Image editing in Gemini just got a major upgrade
Key Points
- 1Google DeepMind has launched the "Nano Banana" image editing model in the Gemini app, which prioritizes maintaining a consistent likeness of people and pets during various transformations.
- 2This upgrade enables users to perform advanced edits such as changing costumes and locations, blending multiple photos, executing multi-turn edits, and applying styles from one image to another.
- 3Now available in the Gemini app, all images created or edited with this new capability include both visible and invisible SynthID watermarks to indicate their AI-generated origin.
The Gemini app has released a significant upgrade to its native image editing capabilities, powered by a new model named Nano Banana from Google DeepMind, launched on August 26, 2025. This advancement primarily focuses on maintaining consistent character likeness during image manipulation, addressing the challenge of preserving identity in edited photographs of people and pets.
The core methodology driving this upgrade involves several advanced generative and image-to-image translation techniques. For likeness preservation, the system employs a robust identity-preserving mechanism. This implies the use of latent space representations where distinct features pertaining to an individual's identity (e.g., facial structure, unique markings of a pet) are disentangled from other image attributes such as pose, clothing, or background. When a user requests a modification, such as a costume change, a location alteration, or even a transformation across different time periods, the model reconstructs the image by preserving these extracted identity features while generating new content for the altered attributes. This ensures that the subject consistently resembles themselves, even under significant stylistic or contextual changes.

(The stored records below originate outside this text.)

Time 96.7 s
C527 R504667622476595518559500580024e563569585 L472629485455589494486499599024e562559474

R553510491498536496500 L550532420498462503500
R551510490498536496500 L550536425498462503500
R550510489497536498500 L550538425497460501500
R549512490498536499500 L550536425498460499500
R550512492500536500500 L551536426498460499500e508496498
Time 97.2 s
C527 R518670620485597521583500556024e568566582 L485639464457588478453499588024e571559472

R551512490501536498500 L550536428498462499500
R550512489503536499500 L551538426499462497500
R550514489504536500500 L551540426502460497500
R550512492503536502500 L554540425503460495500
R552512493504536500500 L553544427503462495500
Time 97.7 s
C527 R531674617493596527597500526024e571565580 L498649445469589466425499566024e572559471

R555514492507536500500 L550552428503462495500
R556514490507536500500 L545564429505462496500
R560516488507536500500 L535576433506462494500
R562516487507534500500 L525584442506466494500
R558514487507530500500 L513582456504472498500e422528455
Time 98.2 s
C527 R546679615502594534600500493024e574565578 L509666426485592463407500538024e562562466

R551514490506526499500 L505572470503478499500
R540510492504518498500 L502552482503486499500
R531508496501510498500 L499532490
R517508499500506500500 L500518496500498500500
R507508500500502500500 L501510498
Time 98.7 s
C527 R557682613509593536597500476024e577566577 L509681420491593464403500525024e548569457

The update introduces several specific functionalities:
- Identity-Consistent Transformation: Users can provide an input image of a person or pet and specify scene or attire modifications (e.g., "put them in a 60's beehive haircut" or "place them in a professional outfit"). The underlying model performs conditional image generation, preserving the identity embedding of the subject while synthesizing the new visual elements.
- Multi-Image Blending (Compositional Generation): The system supports the synthesis of new scenes by combining elements from multiple distinct input images. This suggests advanced object detection, segmentation, and neural recomposition capabilities, where semantic components from different sources (e.g., a person from one photo, a pet from another, and a specified background) are seamlessly extracted, aligned, and rendered into a unified, coherent image.
- Multi-Turn Iterative Editing: The model facilitates an interactive, conversational editing workflow. Users can sequentially apply modifications to an image, with the model retaining context from previous operations. This implies a generative architecture capable of fine-grained, localized modifications without corrupting unaffected regions, potentially leveraging attention mechanisms or explicit regional controls within the latent space. For instance, a user can modify a room's wall color, then add furniture, and subsequently adjust other elements, with the system maintaining state and applying changes incrementally.
- Cross-Image Style/Texture Transfer: The system enables the application of specific visual attributes (e.g., color, texture, pattern) from one source image onto an object in a target image. This extends traditional neural style transfer by allowing for more granular, object-specific attribute mapping, for example, transferring the texture of flower petals onto rainboots. This suggests a disentanglement of content and specific textural/pattern attributes, allowing for their recombination.
All images generated or edited within the Gemini app incorporate both a visible watermark and an invisible SynthID digital watermark to clearly denote their AI-generated origin.